Correlation Between United States and Duke Energy

Specify exactly 2 symbols:
Can any of the company-specific risk be diversified away by investing in both United States and Duke Energy at the same time? Although using a correlation coefficient on its own may not help to predict future stock returns, this module helps to understand the diversifiable risk of combining United States and Duke Energy into the same portfolio, which is an essential part of the fundamental portfolio management process.
By analyzing existing cross correlation between United States Cellular and Duke Energy Corp, you can compare the effects of market volatilities on United States and Duke Energy and check how they will diversify away market risk if combined in the same portfolio for a given time horizon. You can also utilize pair trading strategies of matching a long position in United States with a short position of Duke Energy. Check out your portfolio center. Please also check ongoing floating volatility patterns of United States and Duke Energy.

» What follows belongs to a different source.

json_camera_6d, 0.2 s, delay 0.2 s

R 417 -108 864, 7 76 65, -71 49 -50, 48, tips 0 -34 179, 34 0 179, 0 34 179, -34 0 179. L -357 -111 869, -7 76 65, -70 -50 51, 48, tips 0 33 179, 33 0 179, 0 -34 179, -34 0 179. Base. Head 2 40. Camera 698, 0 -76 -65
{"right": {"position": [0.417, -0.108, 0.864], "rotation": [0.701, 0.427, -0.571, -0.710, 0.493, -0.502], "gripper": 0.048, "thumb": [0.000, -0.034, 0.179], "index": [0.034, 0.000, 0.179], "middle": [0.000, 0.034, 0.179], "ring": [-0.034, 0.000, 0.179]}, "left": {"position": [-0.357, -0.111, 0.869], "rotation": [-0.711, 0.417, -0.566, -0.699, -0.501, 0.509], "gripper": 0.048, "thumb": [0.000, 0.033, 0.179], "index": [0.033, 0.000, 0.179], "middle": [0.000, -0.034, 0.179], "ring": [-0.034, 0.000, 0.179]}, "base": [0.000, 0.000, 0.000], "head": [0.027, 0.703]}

Diversification Opportunities for United States and Duke Energy

-0.11
  Correlation Coefficient

Good diversification

The 3 months correlation between United and Duke is -0.11. Overlapping area represents the amount of risk that can be diversified away by holding United States Cellular and Duke Energy Corp in the same portfolio, assuming nothing else is changed. The correlation between historical prices or returns on Duke Energy Corp and United States is a relative statistical measure of the degree to which these equity instruments tend to move together. The correlation coefficient measures the extent to which returns on United States Cellular are associated (or correlated) with Duke Energy. Values of the correlation coefficient range from -1 to +1, where. The correlation of zero (0) is possible when the price movement of Duke Energy Corp has no effect on the direction of United States i.e., United States and Duke Energy go up and down completely randomly.

Pair Corralation between United States and Duke Energy

Considering the 90-day investment horizon United States Cellular is expected to generate 3.13 times more return on investment than Duke Energy. However, United States is 3.13 times more volatile than Duke Energy Corp. It trades about 0.05 of its potential returns per unit of risk. Duke Energy Corp is currently generating about 0.02 per unit of risk. If you would invest  1,469  in United States Cellular on October 12, 2024 and sell it today you would earn a total of  751.00  from holding United States Cellular or generate 51.12% return on investment over 90 days.
Time Period3 Months [change]
DirectionMoves Against 
StrengthInsignificant
Accuracy100.0%
ValuesDaily Returns

United States Cellular  vs.  Duke Energy Corp

 Performance 
       Timeline  
United States Cellular 

Risk-Adjusted Performance

1 of 100

 
Weak
 
Strong
Weak
Compared to the overall equity markets, risk-adjusted returns on investments in United States Cellular are ranked lower than 1 (%) of all global equities and portfolios over the last 90 days. In spite of rather sound basic indicators, United States is not utilizing all of its potentials. The current stock price tumult, may contribute to shorter-term losses for the shareholders.
Duke Energy Corp 

Risk-Adjusted Performance

0 of 100

 
Weak
 
Strong
Very Weak
Over the last 90 days Duke Energy Corp has generated negative risk-adjusted returns adding no value to investors with long positions. Despite somewhat strong forward-looking signals, Duke Energy is not utilizing all of its potentials. The current stock price disturbance, may contribute to short-term losses for the investors.

United States and Duke Energy Volatility Contrast

   Predicted Return Density   
       Returns  

Pair Trading with United States and Duke Energy

The main advantage of trading using opposite United States and Duke Energy positions is that it hedges away some unsystematic risk. Because of two separate transactions, even if United States position performs unexpectedly, Duke Energy can make up some of the losses. Pair trading also minimizes risk from directional movements in the market. For example, if an entire industry or sector drops because of unexpected headlines, the short position in Duke Energy will offset losses from the drop in Duke Energy's long position.
The idea behind United States Cellular and Duke Energy Corp pairs trading is to make the combined position market-neutral, meaning the overall market's direction will not affect its win or loss (or potential downside or upside). This can be achieved by designing a pairs trade with two highly correlated stocks or equities that operate in a similar space or sector, making it possible to obtain profits through simple and relatively low-risk investment.
Check out your portfolio center.
Note that this page's information should be used as a complementary analysis to find the right mix of equity instruments to add to your existing portfolios or create a brand new portfolio. You can also try the Portfolio Manager module to state of the art Portfolio Manager to monitor and improve performance of your invested capital.

Other Complementary Tools

CEOs Directory
Screen CEOs from public companies around the world
Stock Tickers
Use high-impact, comprehensive, and customizable stock tickers that can be easily integrated to any websites
Latest Portfolios
Quick portfolio dashboard that showcases your latest portfolios
Sectors
List of equity sectors categorizing publicly traded companies based on their primary business activities
Stock Screener
Find equities using a custom stock filter or screen asymmetry in trading patterns, price, volume, or investment outlook.